It’s important to be consistent about the data you collect.

Have you ever just tried to ignore the truth in an effort to make it go away? That was how I dealt with gaining weight for the longest time. I simply denied the truth of it by not getting on the scale. If I didn’t know the number, then it wasn’t reality, right? Okay, yeah, maybe that was not the most sophisticated method of dealing with my health issues. 

Luckily, I was able to buy into the advice that I needed to step on the scale simply as a way to collect data. I needed a starting point and the number was just a number. It didn’t mean I was a good person or bad; it was just a reflection of how my body disseminated the calories I consumed.  I began a practice of weighing in weekly and recording that data into my fitness tracker. Truthfully, I often weigh more than once a week, but I don’t pay too much attention to the daily fluctuations of the scale. I mean, all of us know we can play games with how much water we drink, when we work out, how we time potty breaks—there’s a lot to do to make that number go up and down each day. But how does it change over time? That’s a little more accurate and let’s me know whether or not I’m truly making progress.

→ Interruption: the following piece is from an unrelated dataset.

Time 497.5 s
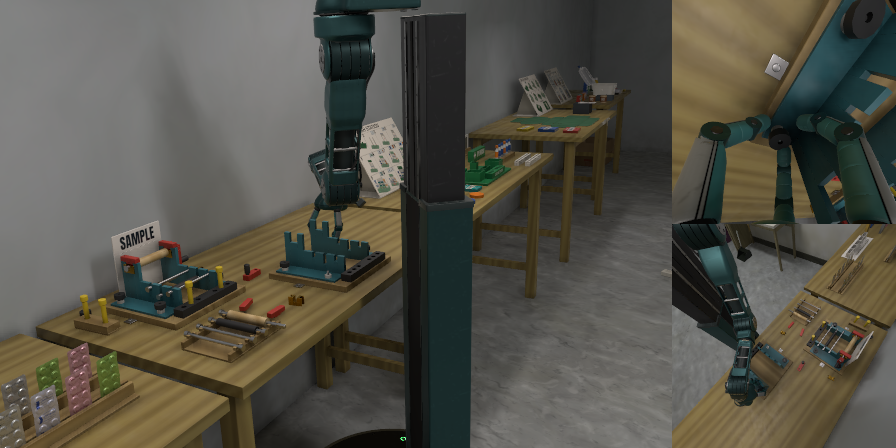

Another change I made was to not rely solely on the numbers on the scale, but to  take other measurements monthly or quarterly. Every six-eight weeks I measure my waist, hips, arm and leg circumferences. And every four months or so I do a body fat measurement with a special scale reader at my gym or at a hydrostatic weigh-in. It’s been interesting: at my most recent hydrostatic weigh-in, I weighed three pounds more than I had the last time I’d weighed eight months prior. However, my body fat % had decreased by 1% and my muscle mass had increased by 2%. So I weighed more, but had less body fat. Even thought the number on the scale was more, I considered it success!

The point is, weighing yourself, taking your measurements, is all about data collection. It’s feedback to your process. When you eat a certain way, adhere to a particular exercise regimen, are you getting the results you want on the scale? On the measuring tape? If not, how should you adjust?  I found once I added a regular routine of collecting and tracking it, my progress became more focused and informed. It truly helped me, and I think it might help you, too. Give it a try!